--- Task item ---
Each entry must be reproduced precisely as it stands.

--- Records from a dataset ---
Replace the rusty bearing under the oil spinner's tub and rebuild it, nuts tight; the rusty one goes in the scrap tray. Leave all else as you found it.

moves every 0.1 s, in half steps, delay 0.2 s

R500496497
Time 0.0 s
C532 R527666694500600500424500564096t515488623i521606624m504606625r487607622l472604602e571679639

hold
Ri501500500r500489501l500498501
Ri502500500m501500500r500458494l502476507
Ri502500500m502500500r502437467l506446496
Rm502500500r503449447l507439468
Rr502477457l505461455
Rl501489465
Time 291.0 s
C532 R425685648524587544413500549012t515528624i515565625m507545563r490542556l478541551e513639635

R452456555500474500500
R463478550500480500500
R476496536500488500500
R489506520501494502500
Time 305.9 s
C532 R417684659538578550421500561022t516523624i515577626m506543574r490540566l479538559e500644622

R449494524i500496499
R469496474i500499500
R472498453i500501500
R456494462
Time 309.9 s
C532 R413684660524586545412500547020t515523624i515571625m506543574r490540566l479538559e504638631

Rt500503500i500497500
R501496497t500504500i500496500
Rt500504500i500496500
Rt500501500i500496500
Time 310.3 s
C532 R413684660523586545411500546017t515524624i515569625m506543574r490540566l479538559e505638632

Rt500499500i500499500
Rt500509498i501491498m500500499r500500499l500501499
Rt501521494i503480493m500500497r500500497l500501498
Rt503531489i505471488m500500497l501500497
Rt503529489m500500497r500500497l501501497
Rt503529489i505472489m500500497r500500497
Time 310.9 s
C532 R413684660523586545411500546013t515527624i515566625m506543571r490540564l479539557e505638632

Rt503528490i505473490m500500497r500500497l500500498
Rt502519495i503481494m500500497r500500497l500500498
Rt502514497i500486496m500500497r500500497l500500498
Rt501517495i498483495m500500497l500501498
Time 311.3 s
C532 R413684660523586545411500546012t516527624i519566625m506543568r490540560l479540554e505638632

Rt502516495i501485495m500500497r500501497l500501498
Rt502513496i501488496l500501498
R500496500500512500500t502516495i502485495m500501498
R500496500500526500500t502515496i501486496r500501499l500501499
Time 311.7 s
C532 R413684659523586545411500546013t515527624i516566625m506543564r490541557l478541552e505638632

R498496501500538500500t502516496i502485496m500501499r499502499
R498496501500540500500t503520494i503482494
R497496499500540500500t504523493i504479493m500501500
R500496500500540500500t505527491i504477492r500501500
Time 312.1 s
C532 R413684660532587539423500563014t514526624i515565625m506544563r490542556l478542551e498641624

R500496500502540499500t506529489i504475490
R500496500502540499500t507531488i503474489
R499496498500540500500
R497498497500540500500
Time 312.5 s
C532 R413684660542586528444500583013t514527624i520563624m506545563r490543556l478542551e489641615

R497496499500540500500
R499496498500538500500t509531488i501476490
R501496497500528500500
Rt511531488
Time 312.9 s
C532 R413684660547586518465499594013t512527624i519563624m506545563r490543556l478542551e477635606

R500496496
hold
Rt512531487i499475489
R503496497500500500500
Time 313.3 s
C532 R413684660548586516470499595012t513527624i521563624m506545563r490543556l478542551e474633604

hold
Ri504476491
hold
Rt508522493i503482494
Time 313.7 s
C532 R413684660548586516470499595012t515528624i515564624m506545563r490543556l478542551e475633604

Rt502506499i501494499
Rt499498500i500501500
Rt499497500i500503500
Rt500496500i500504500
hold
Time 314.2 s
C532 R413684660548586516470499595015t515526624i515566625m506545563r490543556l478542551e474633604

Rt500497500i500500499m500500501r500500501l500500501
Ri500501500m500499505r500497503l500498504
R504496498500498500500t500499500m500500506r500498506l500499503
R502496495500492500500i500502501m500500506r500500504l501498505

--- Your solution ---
Replace the rusty bearing under the oil spinner's tub and rebuild it, nuts tight; the rusty one goes in the scrap tray. Leave all else as you found it.

moves every 0.1 s, in half steps, delay 0.2 s

R500496497
Time 0.0 s
C532 R527666694500600500424500564096t515488623i521606624m504606625r487607622l472604602e571679639

hold
Ri501500500r500489501l500498501
Ri502500500m501500500r500458494l502476507
Ri502500500m502500500r502437467l506446496
Rm502500500r503449447l507439468
Rr502477457l505461455
Rl501489465
Time 291.0 s
C532 R425685648524587544413500549012t515528624i515565625m507545563r490542556l478541551e513639635

R452456555500474500500
R463478550500480500500
R476496536500488500500
R489506520501494502500
Time 305.9 s
C532 R417684659538578550421500561022t516523624i515577626m506543574r490540566l479538559e500644622

R449494524i500496499
R469496474i500499500
R472498453i500501500
R456494462
Time 309.9 s
C532 R413684660524586545412500547020t515523624i515571625m506543574r490540566l479538559e504638631

Rt500503500i500497500
R501496497t500504500i500496500
Rt500504500i500496500
Rt500501500i500496500
Time 310.3 s
C532 R413684660523586545411500546017t515524624i515569625m506543574r490540566l479538559e505638632

Rt500499500i500499500
Rt500509498i501491498m500500499r500500499l500501499
Rt501521494i503480493m500500497r500500497l500501498
Rt503531489i505471488m500500497l501500497
Rt503529489m500500497r500500497l501501497
Rt503529489i505472489m500500497r500500497
Time 310.9 s
C532 R413684660523586545411500546013t515527624i515566625m506543571r490540564l479539557e505638632

Rt503528490i505473490m500500497r500500497l500500498
Rt502519495i503481494m500500497r500500497l500500498
Rt502514497i500486496m500500497r500500497l500500498
Rt501517495i498483495m500500497l500501498
Time 311.3 s
C532 R413684660523586545411500546012t516527624i519566625m506543568r490540560l479540554e505638632

Rt502516495i501485495m500500497r500501497l500501498
Rt502513496i501488496l500501498
R500496500500512500500t502516495i502485495m500501498
R500496500500526500500t502515496i501486496r500501499l500501499
Time 311.7 s
C532 R413684659523586545411500546013t515527624i516566625m506543564r490541557l478541552e505638632

R498496501500538500500t502516496i502485496m500501499r499502499
R498496501500540500500t503520494i503482494
R497496499500540500500t504523493i504479493m500501500
R500496500500540500500t505527491i504477492r500501500
Time 312.1 s
C532 R413684660532587539423500563014t514526624i515565625m506544563r490542556l478542551e498641624

R500496500502540499500t506529489i504475490
R500496500502540499500t507531488i503474489
R499496498500540500500
R497498497500540500500
Time 312.5 s
C532 R413684660542586528444500583013t514527624i520563624m506545563r490543556l478542551e489641615

R497496499500540500500
R499496498500538500500t509531488i501476490
R501496497500528500500
Rt511531488
Time 312.9 s
C532 R413684660547586518465499594013t512527624i519563624m506545563r490543556l478542551e477635606

R500496496
hold
Rt512531487i499475489
R503496497500500500500
Time 313.3 s
C532 R413684660548586516470499595012t513527624i521563624m506545563r490543556l478542551e474633604

hold
Ri504476491
hold
Rt508522493i503482494
Time 313.7 s
C532 R413684660548586516470499595012t515528624i515564624m506545563r490543556l478542551e475633604

Rt502506499i501494499
Rt499498500i500501500
Rt499497500i500503500
Rt500496500i500504500
hold
Time 314.2 s
C532 R413684660548586516470499595015t515526624i515566625m506545563r490543556l478542551e474633604

Rt500497500i500500499m500500501r500500501l500500501
Ri500501500m500499505r500497503l500498504
R504496498500498500500t500499500m500500506r500498506l500499503
R502496495500492500500i500502501m500500506r500500504l501498505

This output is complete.